- Original window card, 1984
- Written by: Alan Ayckbourn
- Original language: English
- Subject: An amateur operatic society mirrors The Beggar's Opera
- Genre: Comedy

Premiere
- Date premiered: 2 May 1984
- Place premiered: Stephen Joseph Theatre (Westwood site) Scarborough, England
- Official website

= A Chorus of Disapproval (play) =

1984 play by Alan Ayckbourn

A Chorus of Disapproval is a 1984 play written by English playwright Alan Ayckbourn.

==Synopsis==
The story follows a young widower, Guy Jones, as he joins an amateur operatic society that is putting on The Beggar's Opera. He rapidly progresses through the ranks to become the male lead, while simultaneously conducting liaisons with several of the female cast.

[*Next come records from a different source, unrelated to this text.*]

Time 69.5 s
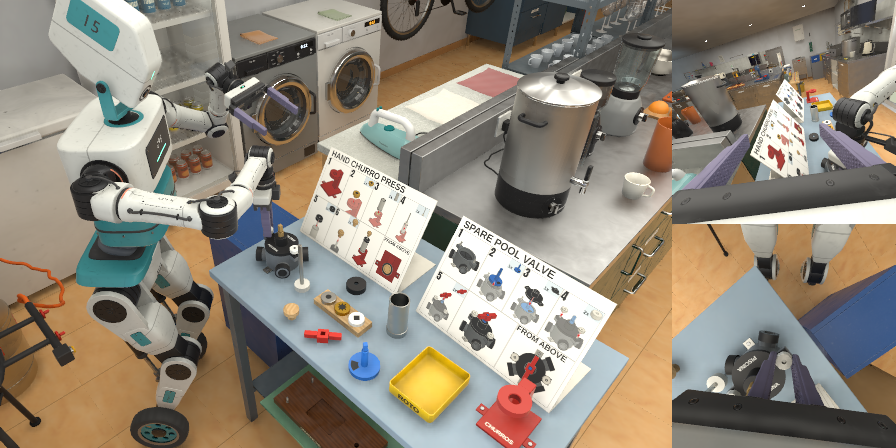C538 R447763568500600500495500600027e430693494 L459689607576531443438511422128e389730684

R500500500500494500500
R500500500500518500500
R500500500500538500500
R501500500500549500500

Many of the songs from The Beggar's Opera are kept within the play, usually being sung with their own, new context.

==First productions==
Ayckbourn wrote the work for the 1984 summer season at his Stephen Joseph Theatre, Scarborough, where it opened on 2 May. Peter Hall, director of the National Theatre, London, had expressed an interest in the piece and Ayckbourn modified his initial concept to suit an eventual large-scale production; on 1 August 1985 it opened in the National's Olivier auditorium, with Ayckbourn directing, Michael Gambon playing amateur director Dafydd Llewellyn and Bob Peck as newcomer Guy Jones. The female leads were Gemma Craven, Imelda Staunton and Kelly Hunter.